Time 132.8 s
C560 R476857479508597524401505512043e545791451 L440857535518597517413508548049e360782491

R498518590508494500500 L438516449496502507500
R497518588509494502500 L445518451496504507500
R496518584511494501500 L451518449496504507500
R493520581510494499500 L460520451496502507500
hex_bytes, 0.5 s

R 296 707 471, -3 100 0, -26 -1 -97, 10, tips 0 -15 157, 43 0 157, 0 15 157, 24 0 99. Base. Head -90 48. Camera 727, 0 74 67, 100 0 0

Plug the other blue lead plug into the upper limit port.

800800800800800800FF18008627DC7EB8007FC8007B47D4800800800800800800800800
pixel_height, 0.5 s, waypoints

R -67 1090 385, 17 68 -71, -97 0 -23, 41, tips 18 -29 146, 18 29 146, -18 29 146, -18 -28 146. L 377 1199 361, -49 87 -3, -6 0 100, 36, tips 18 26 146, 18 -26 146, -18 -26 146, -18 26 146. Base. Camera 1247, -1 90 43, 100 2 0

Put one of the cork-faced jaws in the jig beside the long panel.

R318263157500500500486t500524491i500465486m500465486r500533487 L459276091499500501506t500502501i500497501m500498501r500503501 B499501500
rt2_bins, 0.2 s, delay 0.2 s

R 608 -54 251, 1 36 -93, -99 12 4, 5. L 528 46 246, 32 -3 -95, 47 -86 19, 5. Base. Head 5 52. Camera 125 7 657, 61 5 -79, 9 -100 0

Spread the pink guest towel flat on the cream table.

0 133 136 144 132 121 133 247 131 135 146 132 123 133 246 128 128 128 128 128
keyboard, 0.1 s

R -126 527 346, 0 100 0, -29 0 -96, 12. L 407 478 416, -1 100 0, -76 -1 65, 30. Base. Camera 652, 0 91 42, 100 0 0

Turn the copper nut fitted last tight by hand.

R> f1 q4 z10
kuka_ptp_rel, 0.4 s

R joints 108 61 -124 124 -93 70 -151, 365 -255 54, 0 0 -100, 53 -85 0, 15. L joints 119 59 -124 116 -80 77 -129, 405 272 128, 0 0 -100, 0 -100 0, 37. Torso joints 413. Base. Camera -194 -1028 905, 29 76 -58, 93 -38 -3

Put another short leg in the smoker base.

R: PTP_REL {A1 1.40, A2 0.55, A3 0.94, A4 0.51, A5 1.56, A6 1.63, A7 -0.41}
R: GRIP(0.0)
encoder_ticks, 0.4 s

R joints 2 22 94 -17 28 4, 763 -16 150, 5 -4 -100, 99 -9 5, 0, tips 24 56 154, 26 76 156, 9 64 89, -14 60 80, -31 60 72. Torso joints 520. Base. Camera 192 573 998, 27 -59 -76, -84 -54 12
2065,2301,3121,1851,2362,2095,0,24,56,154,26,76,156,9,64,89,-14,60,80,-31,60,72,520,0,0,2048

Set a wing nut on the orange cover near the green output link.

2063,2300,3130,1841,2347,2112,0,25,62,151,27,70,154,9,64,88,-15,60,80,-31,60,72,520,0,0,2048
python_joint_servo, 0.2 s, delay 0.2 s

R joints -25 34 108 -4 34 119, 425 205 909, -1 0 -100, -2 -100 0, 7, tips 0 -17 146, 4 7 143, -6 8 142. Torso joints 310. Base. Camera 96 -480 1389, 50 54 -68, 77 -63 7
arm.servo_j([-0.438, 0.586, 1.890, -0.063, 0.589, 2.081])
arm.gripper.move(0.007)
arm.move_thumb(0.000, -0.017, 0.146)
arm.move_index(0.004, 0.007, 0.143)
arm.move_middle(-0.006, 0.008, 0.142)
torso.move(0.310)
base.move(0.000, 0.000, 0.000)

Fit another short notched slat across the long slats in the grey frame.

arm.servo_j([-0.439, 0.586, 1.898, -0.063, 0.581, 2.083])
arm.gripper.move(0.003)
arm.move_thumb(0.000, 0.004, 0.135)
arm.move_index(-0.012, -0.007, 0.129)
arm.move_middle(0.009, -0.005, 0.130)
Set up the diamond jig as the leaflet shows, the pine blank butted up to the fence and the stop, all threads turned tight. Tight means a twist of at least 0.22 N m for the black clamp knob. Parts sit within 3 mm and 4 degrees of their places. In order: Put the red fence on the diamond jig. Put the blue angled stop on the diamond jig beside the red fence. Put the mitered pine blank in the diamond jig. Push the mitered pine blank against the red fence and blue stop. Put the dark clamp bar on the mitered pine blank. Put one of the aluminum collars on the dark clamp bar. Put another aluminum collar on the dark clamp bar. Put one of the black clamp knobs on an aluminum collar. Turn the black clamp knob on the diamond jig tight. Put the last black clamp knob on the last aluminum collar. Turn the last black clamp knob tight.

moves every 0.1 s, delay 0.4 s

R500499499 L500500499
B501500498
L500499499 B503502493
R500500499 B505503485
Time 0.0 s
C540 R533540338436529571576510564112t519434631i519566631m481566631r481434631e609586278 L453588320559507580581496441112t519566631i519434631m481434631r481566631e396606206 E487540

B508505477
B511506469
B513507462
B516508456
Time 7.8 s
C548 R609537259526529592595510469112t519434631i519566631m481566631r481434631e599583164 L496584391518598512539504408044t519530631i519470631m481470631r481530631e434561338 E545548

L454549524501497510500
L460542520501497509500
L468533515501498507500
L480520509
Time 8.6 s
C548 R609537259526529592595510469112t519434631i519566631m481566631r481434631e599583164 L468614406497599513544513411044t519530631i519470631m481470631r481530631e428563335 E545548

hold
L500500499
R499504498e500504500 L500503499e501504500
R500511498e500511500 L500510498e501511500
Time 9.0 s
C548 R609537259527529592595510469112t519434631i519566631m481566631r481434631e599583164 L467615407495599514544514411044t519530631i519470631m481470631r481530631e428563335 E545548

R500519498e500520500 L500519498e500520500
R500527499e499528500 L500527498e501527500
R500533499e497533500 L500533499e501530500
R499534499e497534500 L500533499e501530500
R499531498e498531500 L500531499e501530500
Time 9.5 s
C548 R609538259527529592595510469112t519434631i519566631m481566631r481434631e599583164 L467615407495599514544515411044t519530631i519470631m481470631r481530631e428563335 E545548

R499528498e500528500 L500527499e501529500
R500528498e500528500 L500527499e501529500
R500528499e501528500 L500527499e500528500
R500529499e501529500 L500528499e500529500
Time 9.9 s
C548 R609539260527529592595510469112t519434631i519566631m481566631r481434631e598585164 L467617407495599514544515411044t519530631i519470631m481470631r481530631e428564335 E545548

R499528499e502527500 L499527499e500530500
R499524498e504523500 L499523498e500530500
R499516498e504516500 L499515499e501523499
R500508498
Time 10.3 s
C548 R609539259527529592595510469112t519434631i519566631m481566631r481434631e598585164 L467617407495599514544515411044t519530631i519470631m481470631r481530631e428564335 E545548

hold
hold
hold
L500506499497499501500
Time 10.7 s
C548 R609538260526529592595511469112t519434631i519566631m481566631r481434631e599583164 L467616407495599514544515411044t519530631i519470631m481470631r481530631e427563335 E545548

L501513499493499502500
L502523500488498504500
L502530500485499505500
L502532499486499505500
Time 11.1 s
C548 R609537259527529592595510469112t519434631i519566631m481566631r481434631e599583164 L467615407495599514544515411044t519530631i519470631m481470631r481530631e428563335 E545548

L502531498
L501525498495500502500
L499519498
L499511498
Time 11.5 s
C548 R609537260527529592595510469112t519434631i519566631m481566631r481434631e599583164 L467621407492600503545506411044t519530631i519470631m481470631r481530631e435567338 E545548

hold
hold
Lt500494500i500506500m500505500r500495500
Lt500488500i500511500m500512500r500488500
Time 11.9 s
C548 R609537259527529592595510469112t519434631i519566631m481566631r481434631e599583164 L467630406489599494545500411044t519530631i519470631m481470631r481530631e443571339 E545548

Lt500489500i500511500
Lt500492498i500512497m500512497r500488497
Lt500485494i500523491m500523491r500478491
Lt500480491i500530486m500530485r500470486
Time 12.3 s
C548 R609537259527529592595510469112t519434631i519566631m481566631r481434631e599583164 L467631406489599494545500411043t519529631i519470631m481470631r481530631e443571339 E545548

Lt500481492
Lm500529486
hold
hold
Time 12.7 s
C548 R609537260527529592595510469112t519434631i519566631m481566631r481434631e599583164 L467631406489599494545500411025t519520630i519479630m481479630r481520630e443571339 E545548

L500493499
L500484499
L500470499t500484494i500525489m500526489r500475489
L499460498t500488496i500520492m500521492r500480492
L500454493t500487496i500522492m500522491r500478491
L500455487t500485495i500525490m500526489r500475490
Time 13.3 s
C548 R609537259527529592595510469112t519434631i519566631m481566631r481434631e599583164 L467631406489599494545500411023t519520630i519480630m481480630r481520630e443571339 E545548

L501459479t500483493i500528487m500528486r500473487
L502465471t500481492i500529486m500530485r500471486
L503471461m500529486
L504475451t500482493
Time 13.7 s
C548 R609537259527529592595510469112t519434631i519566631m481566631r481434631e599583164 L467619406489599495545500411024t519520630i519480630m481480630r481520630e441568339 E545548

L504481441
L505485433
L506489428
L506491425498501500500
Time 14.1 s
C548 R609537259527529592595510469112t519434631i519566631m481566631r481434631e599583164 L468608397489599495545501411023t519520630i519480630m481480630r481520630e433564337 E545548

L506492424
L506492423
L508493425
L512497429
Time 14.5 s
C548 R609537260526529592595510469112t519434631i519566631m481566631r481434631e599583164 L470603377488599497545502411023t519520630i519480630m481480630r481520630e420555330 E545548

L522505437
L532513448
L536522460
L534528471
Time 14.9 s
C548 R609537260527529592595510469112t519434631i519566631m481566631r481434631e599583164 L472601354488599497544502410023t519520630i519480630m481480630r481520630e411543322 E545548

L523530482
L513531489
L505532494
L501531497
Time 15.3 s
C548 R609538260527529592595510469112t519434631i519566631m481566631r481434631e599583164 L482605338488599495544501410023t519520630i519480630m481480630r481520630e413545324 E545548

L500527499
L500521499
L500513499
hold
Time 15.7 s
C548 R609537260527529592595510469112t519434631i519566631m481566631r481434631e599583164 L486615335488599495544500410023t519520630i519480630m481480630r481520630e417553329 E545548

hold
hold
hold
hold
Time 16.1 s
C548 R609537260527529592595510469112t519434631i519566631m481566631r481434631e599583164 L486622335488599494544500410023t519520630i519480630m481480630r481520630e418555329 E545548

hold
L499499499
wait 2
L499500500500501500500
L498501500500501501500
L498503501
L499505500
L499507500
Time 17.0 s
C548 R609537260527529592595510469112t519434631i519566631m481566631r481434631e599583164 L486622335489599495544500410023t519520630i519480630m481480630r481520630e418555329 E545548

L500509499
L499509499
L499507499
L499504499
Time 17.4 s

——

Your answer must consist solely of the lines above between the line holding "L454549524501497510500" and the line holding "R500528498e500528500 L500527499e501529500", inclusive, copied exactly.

L454549524501497510500
L460542520501497509500
L468533515501498507500
L480520509
Time 8.6 s
C548 R609537259526529592595510469112t519434631i519566631m481566631r481434631e599583164 L468614406497599513544513411044t519530631i519470631m481470631r481530631e428563335 E545548

hold
L500500499
R499504498e500504500 L500503499e501504500
R500511498e500511500 L500510498e501511500
Time 9.0 s
C548 R609537259527529592595510469112t519434631i519566631m481566631r481434631e599583164 L467615407495599514544514411044t519530631i519470631m481470631r481530631e428563335 E545548

R500519498e500520500 L500519498e500520500
R500527499e499528500 L500527498e501527500
R500533499e497533500 L500533499e501530500
R499534499e497534500 L500533499e501530500
R499531498e498531500 L500531499e501530500
Time 9.5 s
C548 R609538259527529592595510469112t519434631i519566631m481566631r481434631e599583164 L467615407495599514544515411044t519530631i519470631m481470631r481530631e428563335 E545548

R499528498e500528500 L500527499e501529500
R500528498e500528500 L500527499e501529500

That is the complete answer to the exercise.